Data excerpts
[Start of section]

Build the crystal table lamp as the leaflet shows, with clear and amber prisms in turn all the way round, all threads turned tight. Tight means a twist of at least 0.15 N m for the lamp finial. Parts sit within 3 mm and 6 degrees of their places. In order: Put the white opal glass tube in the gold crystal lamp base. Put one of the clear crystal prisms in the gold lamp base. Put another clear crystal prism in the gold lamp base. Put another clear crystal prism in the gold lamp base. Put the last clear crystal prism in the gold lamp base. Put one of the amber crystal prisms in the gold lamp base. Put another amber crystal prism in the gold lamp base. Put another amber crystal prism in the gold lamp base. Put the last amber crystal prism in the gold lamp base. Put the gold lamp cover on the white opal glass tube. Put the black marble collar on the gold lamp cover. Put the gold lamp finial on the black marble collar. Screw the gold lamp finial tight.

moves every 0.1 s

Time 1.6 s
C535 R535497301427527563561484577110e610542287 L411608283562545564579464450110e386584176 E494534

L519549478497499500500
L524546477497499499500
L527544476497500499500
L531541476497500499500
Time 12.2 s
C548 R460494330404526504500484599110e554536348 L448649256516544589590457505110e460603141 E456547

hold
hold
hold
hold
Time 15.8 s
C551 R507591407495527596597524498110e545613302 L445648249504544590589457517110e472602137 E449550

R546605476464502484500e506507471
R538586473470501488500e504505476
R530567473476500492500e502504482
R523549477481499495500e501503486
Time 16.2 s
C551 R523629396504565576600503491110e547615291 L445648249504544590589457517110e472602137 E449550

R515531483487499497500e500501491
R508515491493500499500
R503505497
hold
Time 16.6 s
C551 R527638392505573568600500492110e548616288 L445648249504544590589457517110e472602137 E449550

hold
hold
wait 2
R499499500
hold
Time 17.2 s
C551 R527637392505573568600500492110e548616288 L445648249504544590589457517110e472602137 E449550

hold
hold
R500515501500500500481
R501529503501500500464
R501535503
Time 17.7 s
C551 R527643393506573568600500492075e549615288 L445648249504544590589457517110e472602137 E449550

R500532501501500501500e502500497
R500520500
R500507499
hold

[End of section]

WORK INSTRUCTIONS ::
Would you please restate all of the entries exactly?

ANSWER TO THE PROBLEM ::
Build the crystal table lamp as the leaflet shows, with clear and amber prisms in turn all the way round, all threads turned tight. Tight means a twist of at least 0.15 N m for the lamp finial. Parts sit within 3 mm and 6 degrees of their places. In order: Put the white opal glass tube in the gold crystal lamp base. Put one of the clear crystal prisms in the gold lamp base. Put another clear crystal prism in the gold lamp base. Put another clear crystal prism in the gold lamp base. Put the last clear crystal prism in the gold lamp base. Put one of the amber crystal prisms in the gold lamp base. Put another amber crystal prism in the gold lamp base. Put another amber crystal prism in the gold lamp base. Put the last amber crystal prism in the gold lamp base. Put the gold lamp cover on the white opal glass tube. Put the black marble collar on the gold lamp cover. Put the gold lamp finial on the black marble collar. Screw the gold lamp finial tight.

moves every 0.1 s

Time 1.6 s
C535 R535497301427527563561484577110e610542287 L411608283562545564579464450110e386584176 E494534

L519549478497499500500
L524546477497499499500
L527544476497500499500
L531541476497500499500
Time 12.2 s
C548 R460494330404526504500484599110e554536348 L448649256516544589590457505110e460603141 E456547

hold
hold
hold
hold
Time 15.8 s
C551 R507591407495527596597524498110e545613302 L445648249504544590589457517110e472602137 E449550

R546605476464502484500e506507471
R538586473470501488500e504505476
R530567473476500492500e502504482
R523549477481499495500e501503486
Time 16.2 s
C551 R523629396504565576600503491110e547615291 L445648249504544590589457517110e472602137 E449550

R515531483487499497500e500501491
R508515491493500499500
R503505497
hold
Time 16.6 s
C551 R527638392505573568600500492110e548616288 L445648249504544590589457517110e472602137 E449550

hold
hold
wait 2
R499499500
hold
Time 17.2 s
C551 R527637392505573568600500492110e548616288 L445648249504544590589457517110e472602137 E449550

hold
hold
R500515501500500500481
R501529503501500500464
R501535503
Time 17.7 s
C551 R527643393506573568600500492075e549615288 L445648249504544590589457517110e472602137 E449550

R500532501501500501500e502500497
R500520500
R500507499
hold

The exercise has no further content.